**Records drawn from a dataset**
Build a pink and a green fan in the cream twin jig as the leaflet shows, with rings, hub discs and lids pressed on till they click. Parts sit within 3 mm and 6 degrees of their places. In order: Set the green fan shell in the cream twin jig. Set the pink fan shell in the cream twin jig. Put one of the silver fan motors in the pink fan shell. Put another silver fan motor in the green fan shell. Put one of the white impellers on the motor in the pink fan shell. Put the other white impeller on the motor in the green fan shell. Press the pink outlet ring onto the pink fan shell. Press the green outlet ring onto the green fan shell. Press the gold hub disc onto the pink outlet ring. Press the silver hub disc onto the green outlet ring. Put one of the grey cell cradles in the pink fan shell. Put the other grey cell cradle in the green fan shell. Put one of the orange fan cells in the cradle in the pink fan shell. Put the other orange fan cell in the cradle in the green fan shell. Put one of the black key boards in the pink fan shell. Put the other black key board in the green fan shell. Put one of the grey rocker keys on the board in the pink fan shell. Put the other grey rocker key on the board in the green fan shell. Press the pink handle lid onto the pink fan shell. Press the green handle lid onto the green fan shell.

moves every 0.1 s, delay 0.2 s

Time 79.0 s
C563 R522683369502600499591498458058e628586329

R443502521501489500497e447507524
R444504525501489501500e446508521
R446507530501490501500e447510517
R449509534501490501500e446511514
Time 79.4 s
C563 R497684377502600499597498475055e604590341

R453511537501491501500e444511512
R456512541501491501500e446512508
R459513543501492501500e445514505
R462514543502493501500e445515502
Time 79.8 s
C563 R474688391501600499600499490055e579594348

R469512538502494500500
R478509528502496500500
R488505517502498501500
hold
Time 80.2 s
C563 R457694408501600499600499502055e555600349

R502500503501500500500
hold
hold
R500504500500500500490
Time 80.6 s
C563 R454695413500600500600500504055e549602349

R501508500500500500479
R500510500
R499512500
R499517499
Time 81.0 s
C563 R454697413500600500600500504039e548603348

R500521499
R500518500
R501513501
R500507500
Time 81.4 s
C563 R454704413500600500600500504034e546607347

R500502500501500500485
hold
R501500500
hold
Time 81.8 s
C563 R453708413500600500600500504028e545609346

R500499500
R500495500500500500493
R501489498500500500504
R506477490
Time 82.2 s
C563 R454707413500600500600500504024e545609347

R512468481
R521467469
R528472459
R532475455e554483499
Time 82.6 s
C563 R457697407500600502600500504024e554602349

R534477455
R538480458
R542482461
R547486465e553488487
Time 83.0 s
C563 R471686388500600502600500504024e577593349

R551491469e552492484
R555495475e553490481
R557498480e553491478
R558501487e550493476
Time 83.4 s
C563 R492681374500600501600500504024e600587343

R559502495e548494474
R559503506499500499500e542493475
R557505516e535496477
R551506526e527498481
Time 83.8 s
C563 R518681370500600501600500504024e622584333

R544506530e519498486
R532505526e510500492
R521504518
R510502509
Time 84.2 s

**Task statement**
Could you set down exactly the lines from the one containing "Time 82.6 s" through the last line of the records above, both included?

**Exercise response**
Time 82.6 s
C563 R457697407500600502600500504024e554602349

R534477455
R538480458
R542482461
R547486465e553488487
Time 83.0 s
C563 R471686388500600502600500504024e577593349

R551491469e552492484
R555495475e553490481
R557498480e553491478
R558501487e550493476
Time 83.4 s
C563 R492681374500600501600500504024e600587343

R559502495e548494474
R559503506499500499500e542493475
R557505516e535496477
R551506526e527498481
Time 83.8 s
C563 R518681370500600501600500504024e622584333

R544506530e519498486
R532505526e510500492
R521504518
R510502509
Time 84.2 s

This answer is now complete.